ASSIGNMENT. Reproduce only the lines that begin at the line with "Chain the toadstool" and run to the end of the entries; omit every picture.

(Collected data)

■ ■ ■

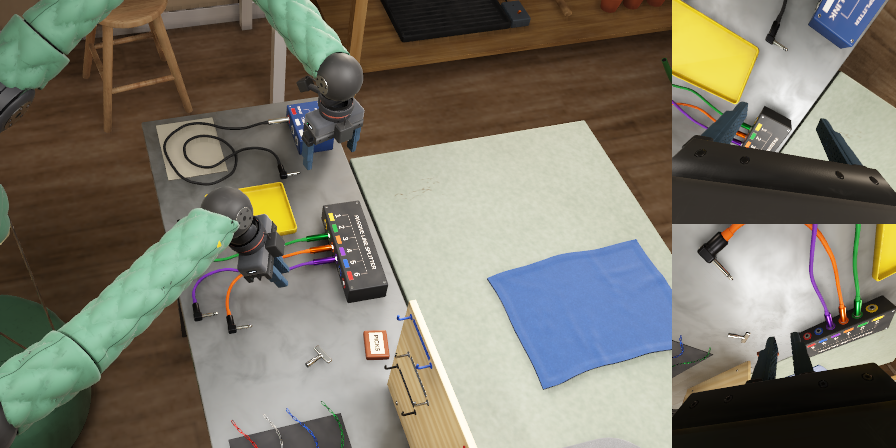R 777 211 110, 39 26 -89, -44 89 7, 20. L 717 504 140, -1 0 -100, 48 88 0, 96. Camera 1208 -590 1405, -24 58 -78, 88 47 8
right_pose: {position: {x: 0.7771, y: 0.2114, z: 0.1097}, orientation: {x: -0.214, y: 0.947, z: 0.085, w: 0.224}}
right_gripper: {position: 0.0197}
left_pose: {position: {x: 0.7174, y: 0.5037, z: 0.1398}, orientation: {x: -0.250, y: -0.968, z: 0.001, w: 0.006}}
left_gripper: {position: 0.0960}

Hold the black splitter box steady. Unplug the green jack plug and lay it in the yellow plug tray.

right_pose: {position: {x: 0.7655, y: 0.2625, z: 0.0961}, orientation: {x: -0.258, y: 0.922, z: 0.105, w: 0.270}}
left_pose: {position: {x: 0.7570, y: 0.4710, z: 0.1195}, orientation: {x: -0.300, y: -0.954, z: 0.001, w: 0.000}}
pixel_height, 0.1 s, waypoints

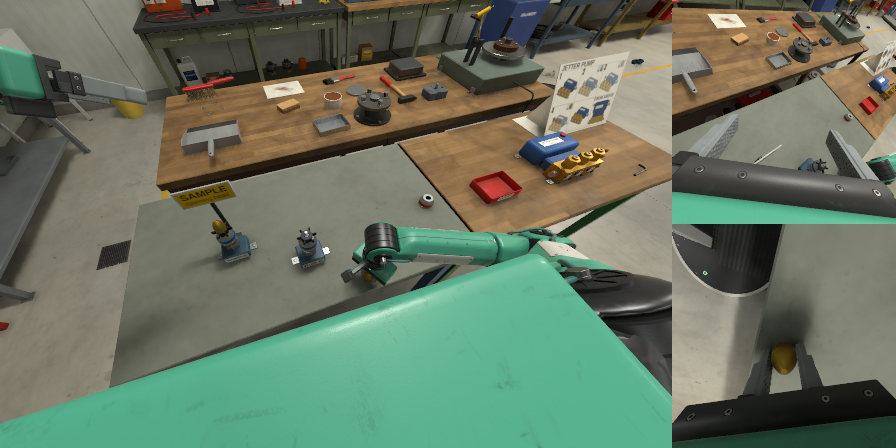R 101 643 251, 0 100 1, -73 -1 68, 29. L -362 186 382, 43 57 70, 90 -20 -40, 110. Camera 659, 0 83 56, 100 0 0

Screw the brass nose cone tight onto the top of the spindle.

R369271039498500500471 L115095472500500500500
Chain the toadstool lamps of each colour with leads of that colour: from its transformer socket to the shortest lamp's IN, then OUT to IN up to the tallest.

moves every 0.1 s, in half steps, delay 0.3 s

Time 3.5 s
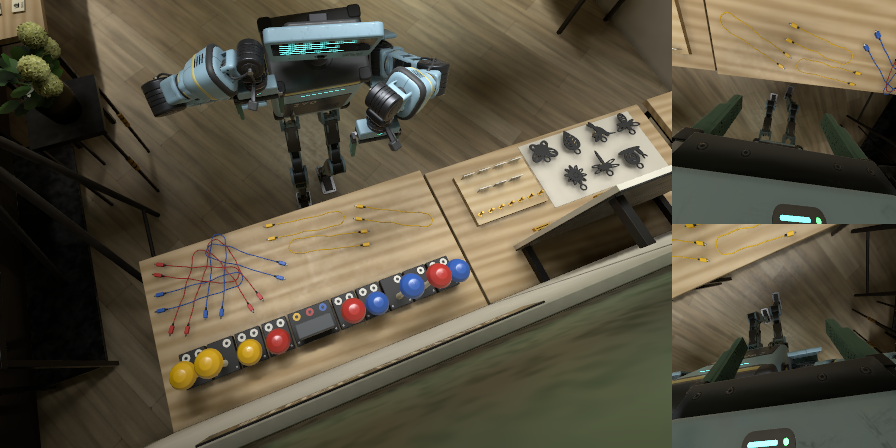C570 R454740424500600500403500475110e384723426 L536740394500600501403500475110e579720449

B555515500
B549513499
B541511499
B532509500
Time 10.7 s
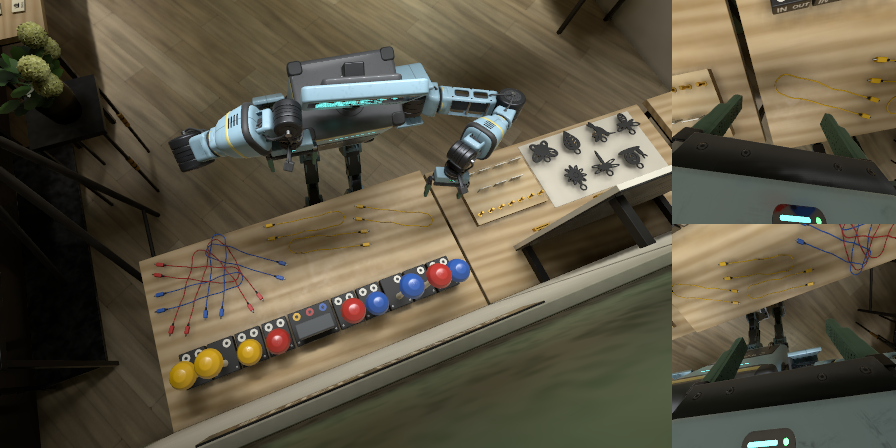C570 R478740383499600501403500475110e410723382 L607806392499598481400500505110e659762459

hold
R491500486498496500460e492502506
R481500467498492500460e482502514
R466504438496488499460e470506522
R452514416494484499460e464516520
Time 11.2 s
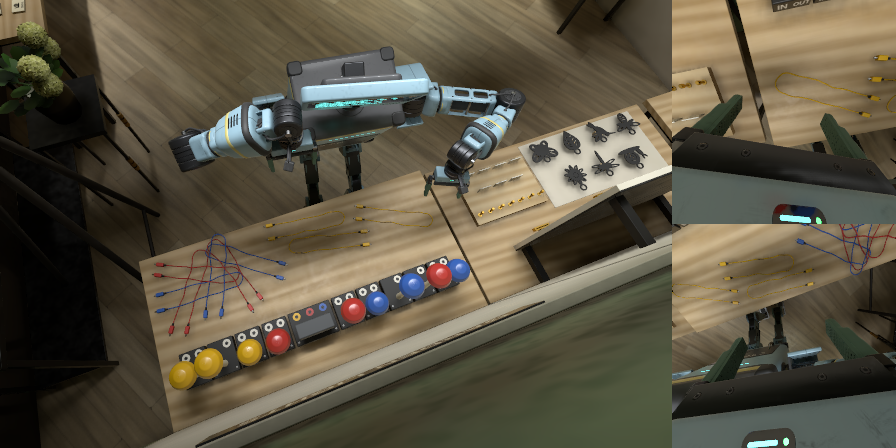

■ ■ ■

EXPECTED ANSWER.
Chain the toadstool lamps of each colour with leads of that colour: from its transformer socket to the shortest lamp's IN, then OUT to IN up to the tallest.

moves every 0.1 s, in half steps, delay 0.3 s

Time 3.5 s
C570 R454740424500600500403500475110e384723426 L536740394500600501403500475110e579720449

B555515500
B549513499
B541511499
B532509500
Time 10.7 s
C570 R478740383499600501403500475110e410723382 L607806392499598481400500505110e659762459

hold
R491500486498496500460e492502506
R481500467498492500460e482502514
R466504438496488499460e470506522
R452514416494484499460e464516520
Time 11.2 s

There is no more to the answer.